Two isn't always better than one

So I'd always read articles about women talking about sex being boring and how you just look at the ceiling and wait until it's over while going over your grocery list, your to-do list and what clothes need to be taken to the cleaners. I'd never had that happen to me until last night. I don't know what the problem was. I'm tempted to chalk it up to the hormones interferring with my sex drive but I wonder if it was something else. Mark was grumpy when I got there and, despite my attempts, never really improved in mood. Now, I understand that he's got a lot to deal with - we both do. But I was almost tempted to just cancel the date before it happened. It was too hot out and I just didn't quite get the vibe from him that I have previous. So we eventually got onto the sex and couldn't get a position that worked. It just seemed ... monotinous. We both fell asleep after and, at 1:30, I woke up and left. Usually it's a difficult decision to leave or stay but, somehow, this time it was easy. I wanted back into my bed which was bigger than Mark's twin with cotton sheets and nice pillows. It wasn't that I didn't want to be with him, I just didn't want to be there. The whole 'res room' thing kind of bothers me. It's so small, I never know where to sit or what to do. And the bed really isn't designed to fit one let alone two so one of you ends up being uncomfortable.

And, if that wasn't enough, the night before James and I talked for an hour and a half about us. It's the first time I've ever seen him show any kind of emotion or wanting. It almost felt me feel wanted and needed. Almost. But when I kissed him it was nothing like kissing Mark. Maybe there's more physical chemistry with Mark. Well, scratch the maybe. But I wonder if James' interests run closer to my own. Mark has my parents and Sara in his column while James has my best friend in his column. I just don't know which column I fall into. And, at the end of the day, that's what matters. I just have to decide where to put my line.

Wednesday, May 30, 2007

Were rules made to be broken?

So maybe rules were made to be broken. I didn't really care about the first two but I was royally pissed off at myself for breaking the third. Because breaking the third, really, not classy. But then today I stopped and thought about it. And I realized that with Mark, it was going to happen sooner or later. And, knowing us, it was going to happen sooner. So, really, if you know that it's going to happen, is breaking the third rule such a bad thing? I don't know what it makes me. Other than stupid. Stupid for falling head over heels in a week. A week. That's all it took. I didn't think it could happen this fast. And yet it did. With James, I ran from commitment. With Mark, I want nothing but. In all honesty, I can see myself spending the rest of my life with him. He's all I could ever want. And, that amusing thing is, I have a feeling Mark is as head over heels for me as I am for him. Definitely a bad combination.
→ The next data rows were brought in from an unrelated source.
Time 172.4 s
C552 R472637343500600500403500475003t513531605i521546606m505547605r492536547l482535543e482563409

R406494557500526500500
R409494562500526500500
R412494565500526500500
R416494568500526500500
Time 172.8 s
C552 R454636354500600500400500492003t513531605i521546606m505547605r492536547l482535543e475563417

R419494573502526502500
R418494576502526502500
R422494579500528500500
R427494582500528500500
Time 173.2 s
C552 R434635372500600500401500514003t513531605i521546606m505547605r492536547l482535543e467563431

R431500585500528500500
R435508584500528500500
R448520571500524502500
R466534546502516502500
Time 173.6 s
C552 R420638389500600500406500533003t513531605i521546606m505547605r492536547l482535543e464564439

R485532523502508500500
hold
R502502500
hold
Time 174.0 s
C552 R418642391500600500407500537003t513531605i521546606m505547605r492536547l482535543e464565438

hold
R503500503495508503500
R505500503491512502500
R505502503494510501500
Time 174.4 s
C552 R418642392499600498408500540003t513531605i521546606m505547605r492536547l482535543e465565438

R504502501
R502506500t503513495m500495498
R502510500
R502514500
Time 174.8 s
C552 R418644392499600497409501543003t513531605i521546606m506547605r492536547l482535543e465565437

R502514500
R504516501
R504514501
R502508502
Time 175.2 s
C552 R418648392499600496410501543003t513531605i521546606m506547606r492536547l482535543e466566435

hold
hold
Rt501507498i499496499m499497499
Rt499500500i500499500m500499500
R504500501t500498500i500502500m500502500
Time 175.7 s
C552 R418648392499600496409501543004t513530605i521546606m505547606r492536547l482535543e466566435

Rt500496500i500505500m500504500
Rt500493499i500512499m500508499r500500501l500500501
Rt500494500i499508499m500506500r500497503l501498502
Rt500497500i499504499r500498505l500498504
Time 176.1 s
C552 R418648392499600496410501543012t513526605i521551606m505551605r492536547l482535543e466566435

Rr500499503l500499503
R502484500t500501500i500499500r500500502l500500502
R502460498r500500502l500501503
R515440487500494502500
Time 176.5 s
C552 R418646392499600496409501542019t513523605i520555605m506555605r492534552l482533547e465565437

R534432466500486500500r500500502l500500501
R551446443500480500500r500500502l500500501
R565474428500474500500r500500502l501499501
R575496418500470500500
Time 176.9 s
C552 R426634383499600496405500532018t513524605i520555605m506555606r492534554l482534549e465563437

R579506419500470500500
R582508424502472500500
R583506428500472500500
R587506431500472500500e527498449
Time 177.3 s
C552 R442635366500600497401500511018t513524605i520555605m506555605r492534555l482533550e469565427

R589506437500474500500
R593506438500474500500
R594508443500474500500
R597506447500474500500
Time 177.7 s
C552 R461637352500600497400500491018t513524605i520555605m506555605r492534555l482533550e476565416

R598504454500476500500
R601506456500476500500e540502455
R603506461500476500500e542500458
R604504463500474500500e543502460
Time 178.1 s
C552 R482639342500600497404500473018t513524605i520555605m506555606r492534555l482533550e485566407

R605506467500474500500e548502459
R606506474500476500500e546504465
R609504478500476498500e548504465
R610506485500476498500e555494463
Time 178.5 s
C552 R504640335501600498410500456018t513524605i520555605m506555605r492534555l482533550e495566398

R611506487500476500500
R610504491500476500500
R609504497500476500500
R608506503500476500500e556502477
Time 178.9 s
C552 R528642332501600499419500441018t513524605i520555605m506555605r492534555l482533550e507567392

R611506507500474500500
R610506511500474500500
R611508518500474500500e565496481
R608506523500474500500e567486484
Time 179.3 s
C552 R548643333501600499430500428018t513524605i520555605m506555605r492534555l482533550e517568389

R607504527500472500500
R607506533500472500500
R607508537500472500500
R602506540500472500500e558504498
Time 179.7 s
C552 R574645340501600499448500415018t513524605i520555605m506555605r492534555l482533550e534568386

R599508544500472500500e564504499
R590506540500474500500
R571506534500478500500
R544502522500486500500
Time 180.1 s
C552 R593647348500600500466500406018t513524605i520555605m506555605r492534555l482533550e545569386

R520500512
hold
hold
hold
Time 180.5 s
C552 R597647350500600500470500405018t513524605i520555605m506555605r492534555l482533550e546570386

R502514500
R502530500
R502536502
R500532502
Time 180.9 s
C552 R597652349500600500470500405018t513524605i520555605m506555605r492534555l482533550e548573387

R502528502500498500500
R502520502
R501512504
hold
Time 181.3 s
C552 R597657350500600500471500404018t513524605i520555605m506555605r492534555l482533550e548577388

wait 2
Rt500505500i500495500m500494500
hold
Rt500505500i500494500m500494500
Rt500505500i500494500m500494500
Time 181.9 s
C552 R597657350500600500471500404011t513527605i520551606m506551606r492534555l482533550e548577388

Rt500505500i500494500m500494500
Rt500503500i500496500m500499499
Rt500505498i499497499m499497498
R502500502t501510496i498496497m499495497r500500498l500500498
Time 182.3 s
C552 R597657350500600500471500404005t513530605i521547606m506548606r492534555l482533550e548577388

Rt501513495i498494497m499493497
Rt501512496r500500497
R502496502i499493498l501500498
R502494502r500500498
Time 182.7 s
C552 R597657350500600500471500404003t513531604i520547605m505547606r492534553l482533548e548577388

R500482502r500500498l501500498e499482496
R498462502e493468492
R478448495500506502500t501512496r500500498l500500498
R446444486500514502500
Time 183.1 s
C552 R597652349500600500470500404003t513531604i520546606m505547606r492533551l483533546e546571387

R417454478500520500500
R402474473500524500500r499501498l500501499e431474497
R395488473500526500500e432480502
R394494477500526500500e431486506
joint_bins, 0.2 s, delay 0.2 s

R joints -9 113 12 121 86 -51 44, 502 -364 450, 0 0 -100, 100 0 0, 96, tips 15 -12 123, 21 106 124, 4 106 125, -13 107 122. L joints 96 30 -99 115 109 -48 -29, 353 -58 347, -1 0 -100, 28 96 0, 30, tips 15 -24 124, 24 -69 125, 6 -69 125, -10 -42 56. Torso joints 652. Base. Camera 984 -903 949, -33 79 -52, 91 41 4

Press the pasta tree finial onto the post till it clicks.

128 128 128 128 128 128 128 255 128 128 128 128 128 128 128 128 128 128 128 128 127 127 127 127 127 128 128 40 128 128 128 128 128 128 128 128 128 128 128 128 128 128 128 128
I guess we have to wait and see.

Wednesday, May 23, 2007

Maybe this is a bad start

So, another boy, another blog?

There are three rules I usually work by when dealing with my romantic life.
1) Don't date engineers.
2) Don't date rugby players.
3) Don't sleep with someone before you've known them for a month.
And, in one shot, I broke all of them. Every single rule I established was shattered in one night.
He's motivated, intelligent, determined, successful, thoughtful, cute and good in bed to boot (at least something good came of breaking the third). I could be with him for a long long time and I don't think I'd ever get bored.
There's just one problem with the fairy tale. What if you already have a boyfriend?